Ida Maria Mello Schivitz



     Resumo

     Este artigo trata da “inclusão digital populacional” proposta pela ANATEL para o Brasil; das “posições digitais brasileiras em relação aos demais paises; do “E learning” e da linguagem expressa numa “visão transdisciplinar” digital.

     Abstract

     This article is about "population digital inclusion"proposed from ANATEL to Brasil; the brazilian digital rate in relationship to others countries; about E learning and laguage expression in interdisciplinary digital view.

     O intenso desenvolvimento tecnológico da comunicação, que progrediu até ao ciberespaço, à cibercultura, iniciou com a telefonia inicialmente fixa e ocorreu pela invenção de Graam Bell. E, progredindo sempre, hoje já contempla assessorar a mobilidade humana, através da telefonia móvel ou celular, que passa a ocupar cada vez mais o espaço mercadológico.

     Por causa desta evolução, a telefonia passou no mundo capitalista a ser encarada como um poderoso negócio comunicacional, considerado altamente rentável, principalmente em se tratando das áreas de transmissão de dados, imagens, voz , internet e intranet.

     O Brasil, inserido neste progresso, possui atualmente três operadoras fixas de telefonia, que são Brasil Telecom a Telemar e a Telefônica.

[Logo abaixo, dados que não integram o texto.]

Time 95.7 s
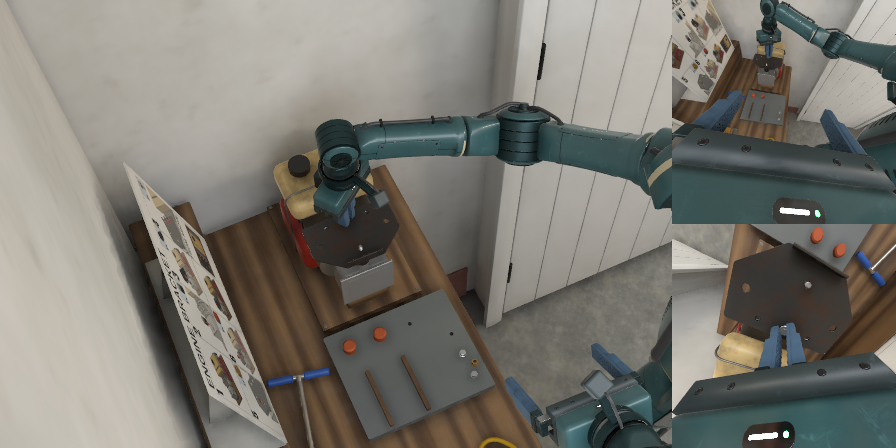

Essas operadoras já recolheram para o FUST (Fundo de Universalização de Sistema) cerca de um bilhão de dólares, que entra para a ANATEL.

     A proposta 2004 da ANATEL, para aplicação deste fundo, é de um “sistema de futuro” para o Brasil, operacionalizado em banda larga para todos, denominado “inclusão digital populacional”.

     Para tanto, a ANATEL projeta inverter a pirâmide social digital, proporcionando atendimento, expansão da rede, desde cidades com 1000 habitantes para cima, para atender escolas, universidades, segurança pública, etc... Encontra-se essa proposta ainda em fase de estudo e consultas, nas metas desse órgão para 2004.

     Segundo levantamento da UIT [União Internacional de Telecomunicações], órgão da ONU para telecom em 2002 o Brasil estava posicionado em 11º lugar em número de usuários de internet, em 8º em número de Hosts (servidores) e em 10º em número de PCs no mundo. (UIT, 2002)

     Em relação à América do Sul, ocupava na mesma data o primeiro lugar, com 14.300 milhares de usuários, 2.237.527 Hosts e 13000 milhares de PCS. Em segundo lugar, porém com distanciamento encontra-se a Argentina, com 4.100 milhares de usuários, 495.920 Hosts e 3000 milhares de PCs.

     Em último lugar dos onze paises levantados encontra-se o Suriname com 29.019 milhares de usuários, 24 Hosts e 20 milhares de PCs.

     Auferindo ao índice de acessos digitais, considerando usuários domiciliares, segundo o IBOPE NetRatings, em dezembro de 2002, o Brasil possuía 7.404 milhares de usuários e em dezembro de 2003 passou para 8.664 milhares, apresentando um crescimento de 17%.

     Quanto à banda larga, considerando a Telemar, a Brasil Telecom, a Telefônica e a Tv a Cabo, não considerando parcelas menos representativas por serem de baixa utilização como a GVT, internet por rádio e outros provedores, as estatísticas levantadas revelaram que em junho de 2003 haviam 816.230 usuários. (Índice de Acesso Digital da UIT)

     Analisando os dados apresentados pela UIT, verifica-se que o Brasil ainda possui baixa penetração de telefonia fixa, de PCs , de uso de internet e de banda larga, por isso a proposta desenvolvimentista comunicacional, da ANATEL.

     Em relação à internet, chama a atenção, que apenas 6% dos sites são em português e que 70% dos sites mundiais versam sobre sexo, segundo informações fornecidas por funcionários do setor de Planejamento Estratégico da Brasil Telecom.

     Entretanto, a internet não apresenta apenas conteúdos negativos, nos 30% os sites mundiais restantes tratam de comunicações positivas., como assuntos científicos, E learning , E comerce, E economia ...

     Também em relação ao Brasil, o “E learning” vem despertando especial interesse por isso softwares como o ROODA (Rede Cooperativa de Aprendizagem: uma proposta de ambiente virtual para educação à distância/UFRGS) o EDUKITO o AIHA, bem como “chatterbots” educacionais têm sido criados pelas universidades.

     “Chatterbot” é um programa que procura simular uma conversação, com objetivo de levar o interlocutor a pensar que está falando com outro ser humano (LAVEN apud LEONHARDT et all., 2004)

     Dos “chatterbots educacionais”, que interagem em português destaca-se o Cybelle, nascido em 2000 e a profª Elektra, baseada na Alice (Artificial Linguistic Internet Computer Entity).

     Com as novas metas, propostas pela ANATEL, serão aumentados os índices de “inclusão digital populacional”, esperando-se, que especialmente, na direção de capacitação, comércio, cultura, aprendizagem e cooperação comunitária, mas certamente também carregarão maior relação de poder, dominação e controle...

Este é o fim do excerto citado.